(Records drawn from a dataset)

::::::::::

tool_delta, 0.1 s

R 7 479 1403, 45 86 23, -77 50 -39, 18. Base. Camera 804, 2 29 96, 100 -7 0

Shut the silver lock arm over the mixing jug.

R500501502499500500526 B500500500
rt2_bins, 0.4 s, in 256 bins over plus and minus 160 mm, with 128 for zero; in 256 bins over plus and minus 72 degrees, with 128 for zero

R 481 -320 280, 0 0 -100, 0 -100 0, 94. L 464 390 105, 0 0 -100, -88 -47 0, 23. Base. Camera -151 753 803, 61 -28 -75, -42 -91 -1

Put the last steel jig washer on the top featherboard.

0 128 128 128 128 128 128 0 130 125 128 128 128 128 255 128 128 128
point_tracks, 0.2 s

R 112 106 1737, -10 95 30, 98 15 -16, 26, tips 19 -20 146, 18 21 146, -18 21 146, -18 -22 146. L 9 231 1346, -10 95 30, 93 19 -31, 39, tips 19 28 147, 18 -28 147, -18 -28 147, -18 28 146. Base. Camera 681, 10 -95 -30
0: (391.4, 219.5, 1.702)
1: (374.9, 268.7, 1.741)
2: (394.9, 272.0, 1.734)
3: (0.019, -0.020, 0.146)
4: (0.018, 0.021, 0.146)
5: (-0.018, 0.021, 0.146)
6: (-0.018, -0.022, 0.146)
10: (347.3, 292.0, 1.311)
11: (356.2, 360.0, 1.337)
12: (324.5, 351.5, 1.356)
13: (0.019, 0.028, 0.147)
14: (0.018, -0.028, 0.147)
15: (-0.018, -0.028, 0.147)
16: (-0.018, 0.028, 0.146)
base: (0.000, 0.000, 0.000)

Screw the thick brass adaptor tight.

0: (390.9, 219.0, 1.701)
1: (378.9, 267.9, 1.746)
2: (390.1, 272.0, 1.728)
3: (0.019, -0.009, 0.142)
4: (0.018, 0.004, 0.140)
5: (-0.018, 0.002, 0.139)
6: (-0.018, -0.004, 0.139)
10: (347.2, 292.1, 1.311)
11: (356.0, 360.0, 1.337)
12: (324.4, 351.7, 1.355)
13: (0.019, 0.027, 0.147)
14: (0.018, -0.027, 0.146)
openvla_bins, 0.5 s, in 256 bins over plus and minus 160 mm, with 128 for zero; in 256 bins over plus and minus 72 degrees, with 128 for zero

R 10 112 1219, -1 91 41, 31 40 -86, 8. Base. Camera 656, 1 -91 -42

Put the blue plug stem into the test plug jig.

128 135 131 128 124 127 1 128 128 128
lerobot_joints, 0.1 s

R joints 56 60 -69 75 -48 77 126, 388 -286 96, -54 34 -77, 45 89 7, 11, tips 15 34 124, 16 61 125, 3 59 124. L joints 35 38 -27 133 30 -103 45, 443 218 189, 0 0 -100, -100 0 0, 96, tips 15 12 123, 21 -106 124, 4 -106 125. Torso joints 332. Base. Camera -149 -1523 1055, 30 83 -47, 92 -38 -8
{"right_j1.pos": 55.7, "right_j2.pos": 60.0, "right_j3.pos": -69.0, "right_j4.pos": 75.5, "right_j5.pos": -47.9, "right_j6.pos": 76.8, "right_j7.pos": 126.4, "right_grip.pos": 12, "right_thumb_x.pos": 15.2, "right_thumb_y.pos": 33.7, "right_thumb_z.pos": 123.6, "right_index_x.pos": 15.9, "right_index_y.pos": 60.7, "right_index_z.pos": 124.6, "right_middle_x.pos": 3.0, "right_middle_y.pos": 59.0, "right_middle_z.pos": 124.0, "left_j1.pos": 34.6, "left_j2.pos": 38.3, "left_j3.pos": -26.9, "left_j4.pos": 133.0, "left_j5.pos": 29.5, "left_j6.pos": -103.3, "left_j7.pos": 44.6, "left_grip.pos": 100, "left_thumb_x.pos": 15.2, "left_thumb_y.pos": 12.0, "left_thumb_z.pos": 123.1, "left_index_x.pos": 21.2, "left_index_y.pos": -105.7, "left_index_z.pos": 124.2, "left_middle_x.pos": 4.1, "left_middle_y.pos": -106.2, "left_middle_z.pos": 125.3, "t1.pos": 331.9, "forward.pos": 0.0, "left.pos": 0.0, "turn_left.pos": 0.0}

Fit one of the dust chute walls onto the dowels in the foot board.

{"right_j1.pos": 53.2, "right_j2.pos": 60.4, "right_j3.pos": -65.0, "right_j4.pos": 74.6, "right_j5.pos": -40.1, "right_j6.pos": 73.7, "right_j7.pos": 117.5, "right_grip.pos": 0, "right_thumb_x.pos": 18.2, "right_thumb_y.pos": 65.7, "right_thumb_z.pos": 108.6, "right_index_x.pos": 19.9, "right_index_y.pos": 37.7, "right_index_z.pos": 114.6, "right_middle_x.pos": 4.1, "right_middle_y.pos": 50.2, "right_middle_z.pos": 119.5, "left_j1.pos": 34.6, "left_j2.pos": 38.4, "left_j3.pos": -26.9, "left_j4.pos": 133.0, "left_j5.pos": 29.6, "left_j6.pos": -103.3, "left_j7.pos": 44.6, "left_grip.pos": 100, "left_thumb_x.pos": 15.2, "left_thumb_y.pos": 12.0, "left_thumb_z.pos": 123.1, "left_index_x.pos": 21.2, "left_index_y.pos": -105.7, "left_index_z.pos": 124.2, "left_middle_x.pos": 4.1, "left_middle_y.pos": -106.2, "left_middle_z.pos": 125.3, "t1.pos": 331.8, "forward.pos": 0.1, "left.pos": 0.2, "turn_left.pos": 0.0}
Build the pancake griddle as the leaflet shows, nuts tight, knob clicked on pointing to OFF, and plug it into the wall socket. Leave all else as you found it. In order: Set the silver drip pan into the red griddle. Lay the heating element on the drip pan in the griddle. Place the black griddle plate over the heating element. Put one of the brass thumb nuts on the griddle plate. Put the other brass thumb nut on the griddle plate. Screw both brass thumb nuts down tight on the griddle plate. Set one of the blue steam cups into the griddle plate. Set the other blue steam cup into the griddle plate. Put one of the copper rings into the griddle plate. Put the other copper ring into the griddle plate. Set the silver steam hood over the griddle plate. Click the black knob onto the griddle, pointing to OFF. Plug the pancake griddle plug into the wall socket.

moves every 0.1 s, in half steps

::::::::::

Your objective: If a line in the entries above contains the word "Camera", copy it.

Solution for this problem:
R 7 479 1403, 45 86 23, -77 50 -39, 18. Base. Camera 804, 2 29 96, 100 -7 0
R 481 -320 280, 0 0 -100, 0 -100 0, 94. L 464 390 105, 0 0 -100, -88 -47 0, 23. Base. Camera -151 753 803, 61 -28 -75, -42 -91 -1
R 112 106 1737, -10 95 30, 98 15 -16, 26, tips 19 -20 146, 18 21 146, -18 21 146, -18 -22 146. L 9 231 1346, -10 95 30, 93 19 -31, 39, tips 19 28 147, 18 -28 147, -18 -28 147, -18 28 146. Base. Camera 681, 10 -95 -30
R 10 112 1219, -1 91 41, 31 40 -86, 8. Base. Camera 656, 1 -91 -42
R joints 56 60 -69 75 -48 77 126, 388 -286 96, -54 34 -77, 45 89 7, 11, tips 15 34 124, 16 61 125, 3 59 124. L joints 35 38 -27 133 30 -103 45, 443 218 189, 0 0 -100, -100 0 0, 96, tips 15 12 123, 21 -106 124, 4 -106 125. Torso joints 332. Base. Camera -149 -1523 1055, 30 83 -47, 92 -38 -8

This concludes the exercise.